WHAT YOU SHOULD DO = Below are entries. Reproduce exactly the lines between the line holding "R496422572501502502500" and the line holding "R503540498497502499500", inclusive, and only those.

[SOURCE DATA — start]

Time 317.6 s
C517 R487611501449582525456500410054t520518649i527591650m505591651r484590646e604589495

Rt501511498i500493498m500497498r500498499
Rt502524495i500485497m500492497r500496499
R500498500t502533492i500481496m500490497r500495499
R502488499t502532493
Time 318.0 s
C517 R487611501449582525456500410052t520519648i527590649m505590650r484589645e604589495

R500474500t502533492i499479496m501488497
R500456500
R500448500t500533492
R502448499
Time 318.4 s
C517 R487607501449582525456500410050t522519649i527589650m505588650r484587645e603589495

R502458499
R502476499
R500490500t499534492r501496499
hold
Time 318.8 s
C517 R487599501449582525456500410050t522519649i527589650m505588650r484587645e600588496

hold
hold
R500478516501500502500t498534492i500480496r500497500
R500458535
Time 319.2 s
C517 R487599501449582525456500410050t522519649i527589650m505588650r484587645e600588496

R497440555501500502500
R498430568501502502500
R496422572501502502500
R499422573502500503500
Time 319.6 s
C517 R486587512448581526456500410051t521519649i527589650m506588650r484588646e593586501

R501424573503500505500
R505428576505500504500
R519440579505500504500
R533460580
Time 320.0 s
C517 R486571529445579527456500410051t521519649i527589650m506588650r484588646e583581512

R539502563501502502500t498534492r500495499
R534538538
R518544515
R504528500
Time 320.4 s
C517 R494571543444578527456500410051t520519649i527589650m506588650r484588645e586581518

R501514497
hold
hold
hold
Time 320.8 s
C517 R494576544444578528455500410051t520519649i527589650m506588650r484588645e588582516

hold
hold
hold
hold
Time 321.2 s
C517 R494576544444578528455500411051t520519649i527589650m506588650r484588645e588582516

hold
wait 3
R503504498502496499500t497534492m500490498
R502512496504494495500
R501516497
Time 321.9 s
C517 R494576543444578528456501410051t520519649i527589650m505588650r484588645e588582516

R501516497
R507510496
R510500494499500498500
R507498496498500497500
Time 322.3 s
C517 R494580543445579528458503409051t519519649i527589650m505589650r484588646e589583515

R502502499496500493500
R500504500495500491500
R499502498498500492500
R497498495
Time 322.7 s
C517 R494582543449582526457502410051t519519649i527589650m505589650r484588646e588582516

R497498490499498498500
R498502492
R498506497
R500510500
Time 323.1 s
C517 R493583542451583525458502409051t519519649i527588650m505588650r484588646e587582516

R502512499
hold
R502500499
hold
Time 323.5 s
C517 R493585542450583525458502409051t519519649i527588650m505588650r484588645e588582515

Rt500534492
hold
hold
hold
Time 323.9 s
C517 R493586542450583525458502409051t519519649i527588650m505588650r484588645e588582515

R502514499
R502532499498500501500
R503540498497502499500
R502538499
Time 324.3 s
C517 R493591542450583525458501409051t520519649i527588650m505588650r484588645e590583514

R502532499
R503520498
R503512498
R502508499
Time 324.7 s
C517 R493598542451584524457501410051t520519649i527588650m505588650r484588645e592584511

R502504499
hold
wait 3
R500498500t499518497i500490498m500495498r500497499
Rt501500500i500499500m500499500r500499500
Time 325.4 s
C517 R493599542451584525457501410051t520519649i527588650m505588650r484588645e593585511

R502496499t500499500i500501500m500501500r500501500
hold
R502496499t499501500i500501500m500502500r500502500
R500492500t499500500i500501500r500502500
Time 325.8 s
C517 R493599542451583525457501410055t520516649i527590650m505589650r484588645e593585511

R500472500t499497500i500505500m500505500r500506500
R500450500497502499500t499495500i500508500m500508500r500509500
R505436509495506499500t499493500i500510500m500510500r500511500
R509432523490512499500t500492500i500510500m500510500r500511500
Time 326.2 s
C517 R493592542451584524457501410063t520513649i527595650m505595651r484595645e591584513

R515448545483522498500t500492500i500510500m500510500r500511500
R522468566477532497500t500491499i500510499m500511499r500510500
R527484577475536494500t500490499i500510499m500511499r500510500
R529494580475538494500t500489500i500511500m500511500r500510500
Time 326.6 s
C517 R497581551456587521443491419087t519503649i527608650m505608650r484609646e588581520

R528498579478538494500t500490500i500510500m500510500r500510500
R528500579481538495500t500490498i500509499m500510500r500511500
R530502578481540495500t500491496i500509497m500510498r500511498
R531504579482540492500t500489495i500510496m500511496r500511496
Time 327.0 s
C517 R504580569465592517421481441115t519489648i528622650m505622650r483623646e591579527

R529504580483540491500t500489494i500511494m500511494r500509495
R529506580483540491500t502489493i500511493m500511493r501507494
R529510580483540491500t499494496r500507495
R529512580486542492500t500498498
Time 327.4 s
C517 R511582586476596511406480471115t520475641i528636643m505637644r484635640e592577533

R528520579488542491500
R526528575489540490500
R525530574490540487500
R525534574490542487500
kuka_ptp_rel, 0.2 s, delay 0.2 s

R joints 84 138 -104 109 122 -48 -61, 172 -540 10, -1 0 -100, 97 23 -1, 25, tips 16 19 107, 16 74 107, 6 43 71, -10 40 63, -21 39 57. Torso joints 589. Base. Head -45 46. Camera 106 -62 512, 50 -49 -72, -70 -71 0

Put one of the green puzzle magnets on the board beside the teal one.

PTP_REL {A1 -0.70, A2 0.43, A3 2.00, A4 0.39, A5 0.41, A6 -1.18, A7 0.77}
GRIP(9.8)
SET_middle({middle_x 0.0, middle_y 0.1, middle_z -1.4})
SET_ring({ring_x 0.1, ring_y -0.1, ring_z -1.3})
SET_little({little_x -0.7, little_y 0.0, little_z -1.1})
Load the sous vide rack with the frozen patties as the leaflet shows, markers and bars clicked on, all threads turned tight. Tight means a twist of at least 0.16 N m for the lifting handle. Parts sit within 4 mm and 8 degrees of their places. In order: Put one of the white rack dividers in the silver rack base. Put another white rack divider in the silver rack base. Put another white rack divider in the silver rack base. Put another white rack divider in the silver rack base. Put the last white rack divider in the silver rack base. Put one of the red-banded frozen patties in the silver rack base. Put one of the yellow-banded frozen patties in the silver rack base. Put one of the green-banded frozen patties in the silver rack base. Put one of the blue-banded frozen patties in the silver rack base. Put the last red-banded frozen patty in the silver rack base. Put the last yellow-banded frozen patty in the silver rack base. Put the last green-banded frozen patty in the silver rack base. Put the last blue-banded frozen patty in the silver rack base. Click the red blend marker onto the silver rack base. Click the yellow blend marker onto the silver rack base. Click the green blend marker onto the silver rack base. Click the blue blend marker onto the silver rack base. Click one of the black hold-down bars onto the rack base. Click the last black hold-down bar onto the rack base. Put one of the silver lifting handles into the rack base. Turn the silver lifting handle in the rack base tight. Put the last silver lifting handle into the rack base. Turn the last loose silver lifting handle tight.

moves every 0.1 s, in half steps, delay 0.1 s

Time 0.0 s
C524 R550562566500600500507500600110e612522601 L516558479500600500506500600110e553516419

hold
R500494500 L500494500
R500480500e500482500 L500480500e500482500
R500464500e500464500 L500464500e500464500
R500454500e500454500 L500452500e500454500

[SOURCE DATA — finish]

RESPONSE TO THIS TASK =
R496422572501502502500
R499422573502500503500
Time 319.6 s
C517 R486587512448581526456500410051t521519649i527589650m506588650r484588646e593586501

R501424573503500505500
R505428576505500504500
R519440579505500504500
R533460580
Time 320.0 s
C517 R486571529445579527456500410051t521519649i527589650m506588650r484588646e583581512

R539502563501502502500t498534492r500495499
R534538538
R518544515
R504528500
Time 320.4 s
C517 R494571543444578527456500410051t520519649i527589650m506588650r484588645e586581518

R501514497
hold
hold
hold
Time 320.8 s
C517 R494576544444578528455500410051t520519649i527589650m506588650r484588645e588582516

hold
hold
hold
hold
Time 321.2 s
C517 R494576544444578528455500411051t520519649i527589650m506588650r484588645e588582516

hold
wait 3
R503504498502496499500t497534492m500490498
R502512496504494495500
R501516497
Time 321.9 s
C517 R494576543444578528456501410051t520519649i527589650m505588650r484588645e588582516

R501516497
R507510496
R510500494499500498500
R507498496498500497500
Time 322.3 s
C517 R494580543445579528458503409051t519519649i527589650m505589650r484588646e589583515

R502502499496500493500
R500504500495500491500
R499502498498500492500
R497498495
Time 322.7 s
C517 R494582543449582526457502410051t519519649i527589650m505589650r484588646e588582516

R497498490499498498500
R498502492
R498506497
R500510500
Time 323.1 s
C517 R493583542451583525458502409051t519519649i527588650m505588650r484588646e587582516

R502512499
hold
R502500499
hold
Time 323.5 s
C517 R493585542450583525458502409051t519519649i527588650m505588650r484588645e588582515

Rt500534492
hold
hold
hold
Time 323.9 s
C517 R493586542450583525458502409051t519519649i527588650m505588650r484588645e588582515

R502514499
R502532499498500501500
R503540498497502499500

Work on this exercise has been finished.